В «Евгении Онегине» («ЕО») Пушкина также заложен символический композиционный мотив «смерти поэта» — или иносказательно «конца» того периода развития личности автора, которую он сам считает «изжитой», «отошедшей в прошлое». Эта модель также эксплуатируется в «ДЖ», но еще с большей очевидностью заявляет о себе в «Даре» Набокова. У Набокова мы имеем дело с реминисцентной схемой «смерти поэта», аналогичной смерти Ленского (его роль исполняет Яша Чернышевский), но далее в романе главный герой-поэт переходит к прозе — т. е. рождается прозаик (ср. в конце «Дара»: С колен поднимется Евгений, — но удаляется поэт…). В конце романа и в конце его первой главы даны два сюжетообразующих диалога Федора с поэтом со значимой фамилией Кончеев (от слова «конец»), которого тот считал для себя литературным «образцом». При этом, когда книга стихов Годунова-Чердынцева «кончилась» («книга лежала на столе, вся в себе заключенная, собою ограниченная и законченная» [3, 51]), выходит «Начало Поэмы» Кончеева. Последняя встреча двух героев происходит недалеко от места гибели «молодого поэта», которое очень похоже на то место в «ЕО», где находится гробовой камень «поэтического дуэлянта» Ленского с надписью «Покойся, юноша поэт». Это же «место» пушкинского романа в стихах стало позже предметом размышления Юрия в «Дневнике Живаго», и недалеко от символического «аналога» этого места стреляет в себя Стрельников, поскольку топография местности в Варыкине повторяет в «ДЖ» рельеф «ЕО» [Фарыно 1991].
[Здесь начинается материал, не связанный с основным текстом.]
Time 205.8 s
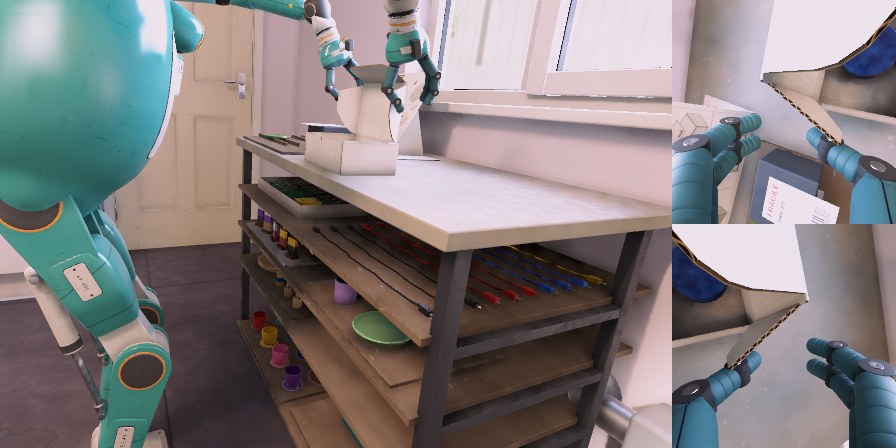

Это означает, что в романе «ДЖ» также существует круг трансформаций «рождение — жизнь — смерть — воскресение» поэта, который ретроспективно проецируется на эволюцию идиостиля самого Пастернака и связан с появлением его книги стихов с символическим названием «Второе рождение», демонстрирующей, что и в сознании Пастернака идеи «конца» и «второго рождения» тесно взаимосвязаны. В частности, в стихотворении «Волны», открывающем эту книгу, читаем об «опыте больших поэтов», который заставляет «кончить полной немотой» (первоначально «кончить черною тоской») и «впасть к концу, как в ересь, В неслыханную простоту». Однако здесь уже «опыт больших поэтов» соотносился не только со «смертью поэта» Пушкина, но и Маяковского. Обращаясь назад к статье Пушкина о Делорме (над которой Пушкин работает почти на «столетье с лишним» раньше), можно заметить, что схема Сент-Бёва реализуется в творческой судьбе Пастернака полностью: «покойник жив и, слава Богу, здоров», и ретроспективно дата смерти Живаго — 1929 год, заданная поэтом с самого начала работы над романом, как раз означает «второе рождение» самого Пастернака. И эта дата парадоксально через век повторяет ту, когда пушкинский Белкин стал «покойным» в черновых вариантах повестей (1829). При этом день рождения Пастернака совпадает с днем смерти Пушкина (29 января по старому стилю).

«Дар» же Набокова написан в юбилейном 1937 г. (100-летие со дня смерти Пушкина), он открывается датой 1 апреля, которая совпадает с датой рождения И. П. Белкина (1801), повествователя «Истории села Горюхина» [Давыдов 1982]. Заканчивается же «Дар» датой 29 июня 1929 г. «Дару» по времени написания предшествует роман Набокова «Отчаяние» (1932), в центре сюжетной интриги которого убийство пишущим героем своего воображаемого «счастливого» (по внутренней форме имени) двойника — Феликса, любящего «белок». Два романа также связаны одной датой — 1 апреля: в «Отчаянии» ею заканчиваются записки сумасшедшего автора, который, видимо, дурачит читателя, «Дар» же открывается первоапрельским розыгрышем Федора. В «Отчаянии» при этом фоновым служит интертекстуальный план «Пророка» Пушкина — стихотворения о «втором рождении» поэта; в метатекстуальном же плане автор «убивает фабулу» повести своего пишущего героя, которую он считает «обращением в ничто» своего «великолепного замысла». Точнее, Набоков меняет «счастливый конец» повести Германа, «стреляя» (9 марта), по мнению С. Давыдова [1982], в «отжитой» вариант «своего» произведения (это происходит в 9-й главе). Этот вариант Герман нашел 9 мая, увидев Феликса во сне.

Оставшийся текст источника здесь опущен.